" David Wright 's scorching drive in the first inning Friday night struck halfway up that infernal left-field wall at Citi Field for a one-run double instead of a two-run homer, just as Chipper Jones knew it would.
"It's funny to see them hit the ball off the wall and look at me like, 'God-damned, what do I got to do?'" Jones said Friday, before that 16-foot wall and Tim Hudson doomed the Mets to a 4-1 defeat, their fifth in a row.
It's not lost on Jones that the Mets are struggling to contend in the NL East , while his Braves emerged from their franchise slump and will likely make the playoffs for a second straight year. Both Jones and Terry Collins share the opinion that the Mets' lousy home record might be the result of those imposing walls, plus the absence of a jet stream out to right-center, which sometimes carried Jones' balls out of Shea.

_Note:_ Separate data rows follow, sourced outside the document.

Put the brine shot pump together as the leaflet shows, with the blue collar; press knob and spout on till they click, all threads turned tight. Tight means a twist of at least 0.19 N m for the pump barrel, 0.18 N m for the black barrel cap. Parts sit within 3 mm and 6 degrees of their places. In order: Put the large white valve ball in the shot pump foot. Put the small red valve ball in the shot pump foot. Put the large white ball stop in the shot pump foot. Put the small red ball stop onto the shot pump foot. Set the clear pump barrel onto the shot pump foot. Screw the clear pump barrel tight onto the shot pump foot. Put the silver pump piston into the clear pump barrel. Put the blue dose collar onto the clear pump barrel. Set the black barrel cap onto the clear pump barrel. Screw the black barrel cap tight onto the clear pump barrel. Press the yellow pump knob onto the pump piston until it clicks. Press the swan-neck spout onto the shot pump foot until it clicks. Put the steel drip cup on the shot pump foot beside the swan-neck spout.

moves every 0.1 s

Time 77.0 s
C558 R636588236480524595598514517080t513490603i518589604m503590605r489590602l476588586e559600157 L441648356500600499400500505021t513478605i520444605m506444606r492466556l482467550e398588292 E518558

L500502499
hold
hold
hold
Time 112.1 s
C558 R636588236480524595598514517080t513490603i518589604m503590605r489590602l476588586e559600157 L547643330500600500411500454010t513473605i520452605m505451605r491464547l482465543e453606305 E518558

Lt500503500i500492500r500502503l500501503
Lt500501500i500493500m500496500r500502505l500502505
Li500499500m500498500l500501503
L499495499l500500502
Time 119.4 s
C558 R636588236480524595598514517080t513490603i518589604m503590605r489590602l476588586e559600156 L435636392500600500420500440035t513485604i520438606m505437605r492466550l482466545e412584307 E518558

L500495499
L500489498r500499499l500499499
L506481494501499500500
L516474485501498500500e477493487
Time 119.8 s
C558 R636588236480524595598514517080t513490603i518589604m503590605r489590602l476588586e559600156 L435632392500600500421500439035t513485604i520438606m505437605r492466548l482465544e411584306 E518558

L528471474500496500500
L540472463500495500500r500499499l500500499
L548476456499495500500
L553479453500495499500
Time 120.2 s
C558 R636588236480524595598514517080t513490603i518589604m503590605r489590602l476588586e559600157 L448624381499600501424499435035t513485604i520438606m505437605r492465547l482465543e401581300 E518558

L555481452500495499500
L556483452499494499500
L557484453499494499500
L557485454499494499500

Citi Field is both modestly scaled and impossibly dimensioned, an architectural paradox. "I've played here long enough to know that's not a home run," Wright said of his double. There was another blast in the seventh last night by Lucas Duda , a homer elsewhere, which died at the warning track in right.
Will the Mets ever do something about this? Not Jones' problem, really. He dragged his sore quad and surgically repaired knee one more time into Flushing , and the new place was something of an unpleasant reminder about how the romance and aura of the venue had flown."